You’re given two indistinguishable envelopes, each containing money.
One envelope contains twice as much money as the other. You may pick one envelope and keep whatever amount it contains.
However, after picking, but before opening the envelope, you’re given the chance to switch your envelope with the other one.
The question is: Should you switch?
The paradox is based on a seemingly logical argument that indicates you should always switch:
- Suppose the amount in your chosen envelope is “x” dollars.
- The other envelope could then contain either 0.5x dollars (if you’ve chosen the one with more money) or 2x dollars (if you’ve chosen the one with less money).
- Thus, there’s a 50% chance the other envelope has 0.5x dollars and a 50% chance it has 2x dollars.
- The expected value of switching, based on this reasoning, is 0.5 * 0.5x + 0.5 * 2x = 1.25x. Since 1.25x is greater than x, it seems like you should always switch.

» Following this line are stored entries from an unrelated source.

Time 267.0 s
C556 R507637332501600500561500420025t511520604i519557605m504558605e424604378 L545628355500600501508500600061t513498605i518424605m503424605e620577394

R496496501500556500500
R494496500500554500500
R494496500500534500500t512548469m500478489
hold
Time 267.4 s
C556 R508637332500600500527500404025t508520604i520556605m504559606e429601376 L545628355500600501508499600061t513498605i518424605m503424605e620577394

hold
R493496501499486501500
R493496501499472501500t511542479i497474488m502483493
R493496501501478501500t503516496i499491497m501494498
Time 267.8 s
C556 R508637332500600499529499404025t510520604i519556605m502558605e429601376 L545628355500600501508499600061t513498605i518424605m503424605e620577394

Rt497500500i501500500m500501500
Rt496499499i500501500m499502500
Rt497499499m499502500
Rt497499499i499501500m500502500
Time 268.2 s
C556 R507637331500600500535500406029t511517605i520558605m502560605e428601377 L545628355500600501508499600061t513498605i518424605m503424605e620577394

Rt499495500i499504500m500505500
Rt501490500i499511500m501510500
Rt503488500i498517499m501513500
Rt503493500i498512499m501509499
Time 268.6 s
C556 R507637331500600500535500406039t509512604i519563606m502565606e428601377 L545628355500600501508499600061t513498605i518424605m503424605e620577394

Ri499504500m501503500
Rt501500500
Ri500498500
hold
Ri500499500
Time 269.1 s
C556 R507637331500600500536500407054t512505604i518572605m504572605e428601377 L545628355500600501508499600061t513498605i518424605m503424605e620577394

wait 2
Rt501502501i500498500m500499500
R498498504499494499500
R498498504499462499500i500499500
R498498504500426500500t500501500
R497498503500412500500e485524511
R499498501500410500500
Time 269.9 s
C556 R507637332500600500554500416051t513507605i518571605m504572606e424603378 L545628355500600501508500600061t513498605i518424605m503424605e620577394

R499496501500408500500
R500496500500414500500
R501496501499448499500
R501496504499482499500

According to the above logic, it seems you should always switch since, on average, you stand to gain 25% more money by switching. But this contradicts our intuition, as both envelopes were indistinguishable at the start, and there shouldn’t be any advantage in switching.
So where does the paradox lie?
The Two Envelopes Paradox is a classic example of a problem where the maths seems sound, but the conclusion feels counterintuitive.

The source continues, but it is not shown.